What you would have is something enhanced beyond a 65C02.
Good grief - anything which doesn't look like one of your projects must be misguided?

I followed the link that BigEd included in his post here. The data sheet listed a behavior during reset that is different from the NMOS 6502 and the more recent WDC implementation, the W65C02S. Somewhere on the WWW, while I was defining the instructions that I would implement in my M65C02 core, I read that the original W65C02 did not include the 4 Rockwell instructions, or the 65816 WAI and STP instructions. (I've not been able to find that reference/page again so I don't know if it was real or a dream; I should have bookmarked it.)

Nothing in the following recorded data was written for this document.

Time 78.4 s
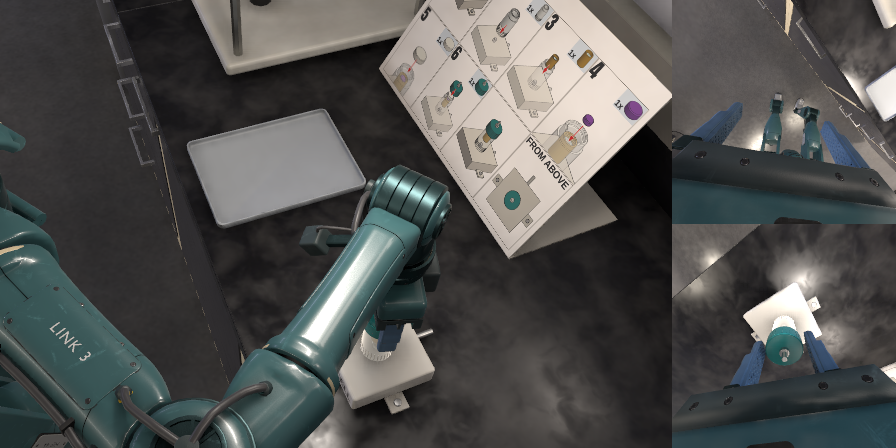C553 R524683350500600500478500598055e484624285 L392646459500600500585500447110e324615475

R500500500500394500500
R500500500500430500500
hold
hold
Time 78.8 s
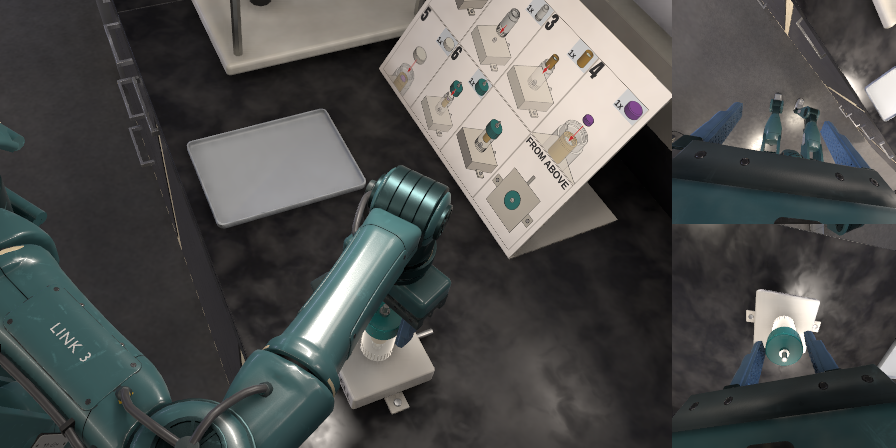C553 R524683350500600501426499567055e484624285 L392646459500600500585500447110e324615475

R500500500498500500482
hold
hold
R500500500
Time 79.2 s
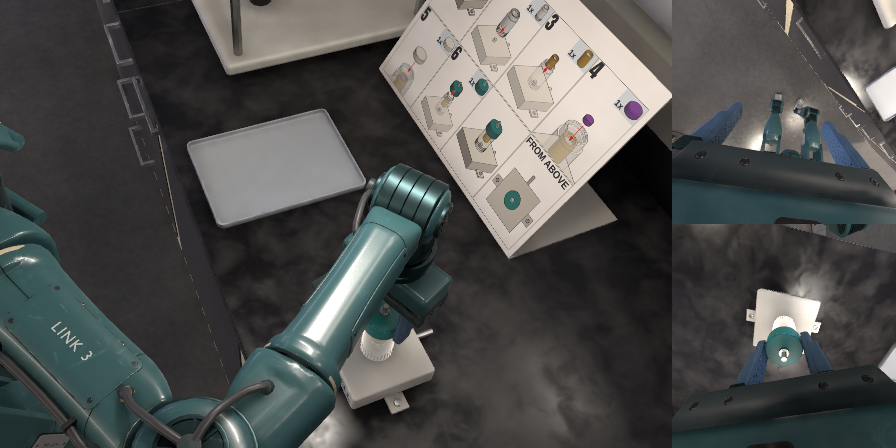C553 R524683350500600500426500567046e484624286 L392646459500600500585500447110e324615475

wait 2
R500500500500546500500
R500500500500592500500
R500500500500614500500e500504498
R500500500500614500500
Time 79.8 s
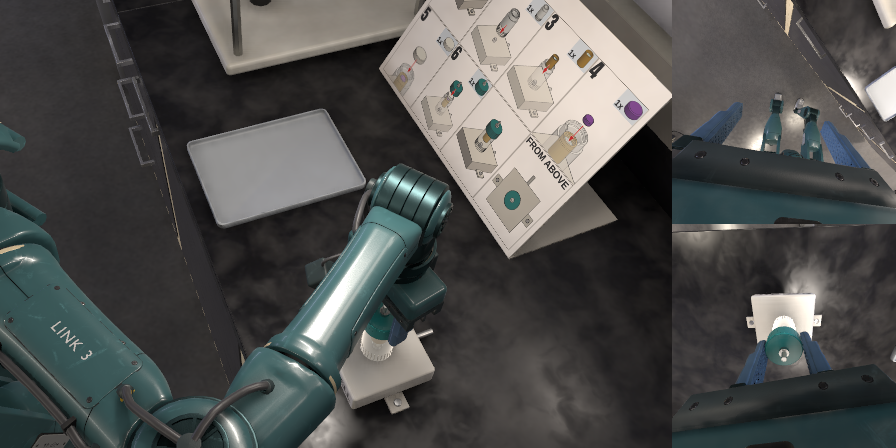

I've posed this question before: what behaviour after reset should be implemented? In the present M65C02 core, I implement the behavior that the reset vector is fetched without any writes or reads to the stack, i.e. page 1.

It also appears that the original implementation of the M65C02 core matched the instruction set of the GSC 65SC02 with the exception of the unimplemented instructions; the M65C02 treats all unimplemented instructions as single byte NOPs. I have read elsewhere a discussion that hypothesized about a problem in executing the kb9 basic interpreter as potentially being related to improper behavior of one or more unimplemented instructions. I think several on the forum have documented the behaviour of the unimplemented instructios as shown in the datasheet of the 65SC02. I suppose that begs the question of whether the behaviour of some unimplemented instructions should behave as multi-cycle NOPs instead of single cycle NOPs as I've implemented?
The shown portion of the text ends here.